1.2.3 Vorteile von Kreativitätstechniken

Die Kreativitätstechniken erfolgen in Teamarbeit, was sehr dazu beiträgt, Kreativität freizusetzen. Meist sind die Techniken handlungsorientiert, sodass die Aktivität gefördert wird. Die visualisierten Ergebnisse verschaffen einen sehr guten Überblick und prägen sich besser ein. Trotz aller Kreativität geht man strukturiert vor.
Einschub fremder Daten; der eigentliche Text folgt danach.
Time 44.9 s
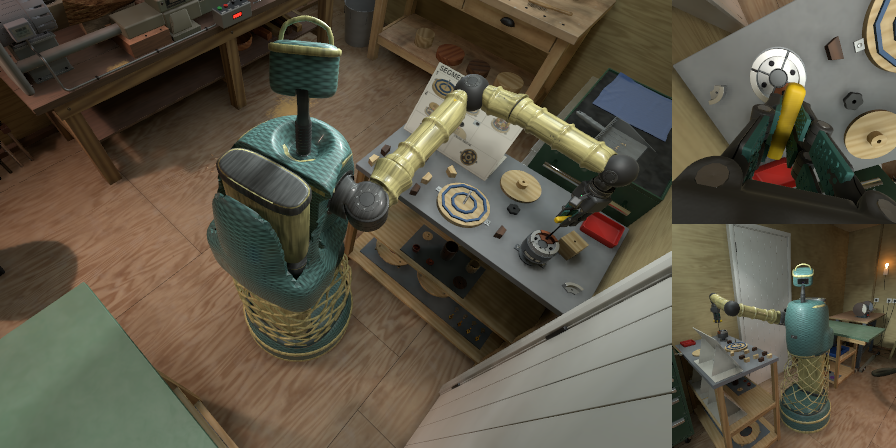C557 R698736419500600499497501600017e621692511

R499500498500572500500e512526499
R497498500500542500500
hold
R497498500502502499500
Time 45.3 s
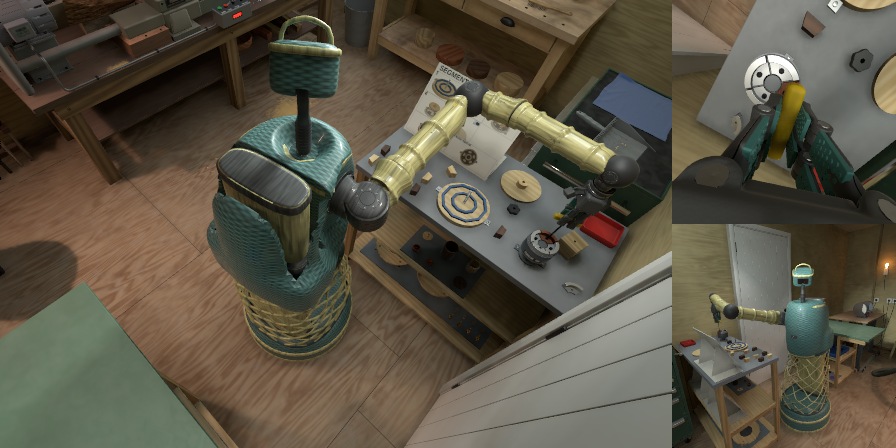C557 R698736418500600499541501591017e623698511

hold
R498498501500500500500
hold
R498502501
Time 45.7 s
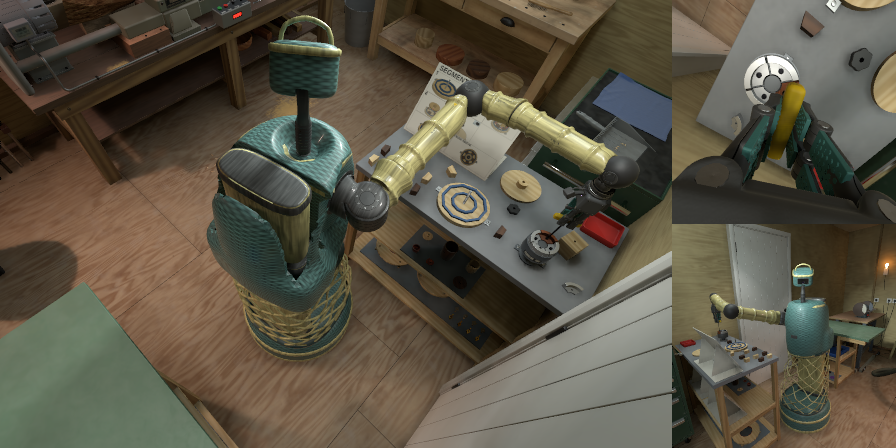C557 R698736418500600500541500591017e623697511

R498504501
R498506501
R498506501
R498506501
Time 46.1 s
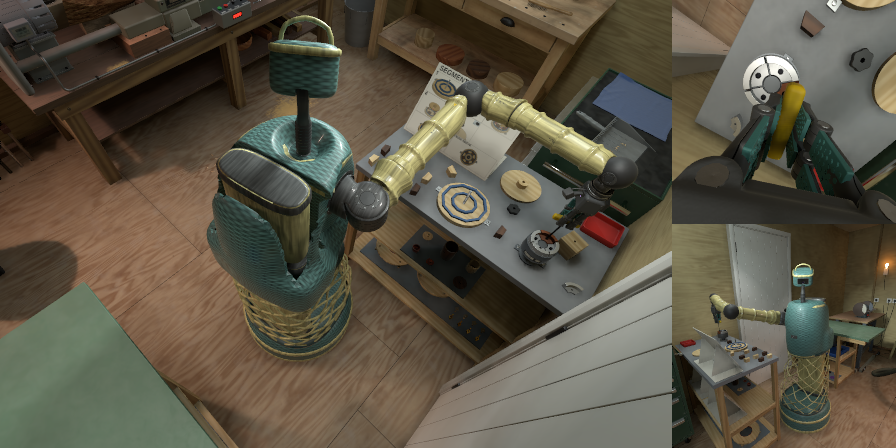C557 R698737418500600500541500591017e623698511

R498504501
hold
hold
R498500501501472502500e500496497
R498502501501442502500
Für die Gruppe wirken die Kreativitätstechniken sehr motivierend, die Gruppe identifiziert sich stark mit dem Ergebnis und last but not least wird das soziale Netzwerk gestärkt.

1.2.4 Nachteile von Kreativitätstechniken

Zu den Nachteilen zählt zunächst, dass durchaus etwas Vorbereitung notwendig ist, bevor die kreative Arbeit beginnen kann. Wenn die Arbeit dann gestartet ist, können verbal starke Persönlichkeiten dominieren und Stimmungsmacher, die in die falsche Richtung ziehen, müssen gebremst werden. Dies gilt aber wohl für jede Art von Teamarbeit. Der Erfolg der Kreativitätstechnik hängt damit auch vom Geschick des Moderators ab.

Nachdem alles erlaubt ist, können gelegentlich auch Redundanzen auftreten. Auf Kreativitätsstörer muss unbedingt geachtet und reagiert werden.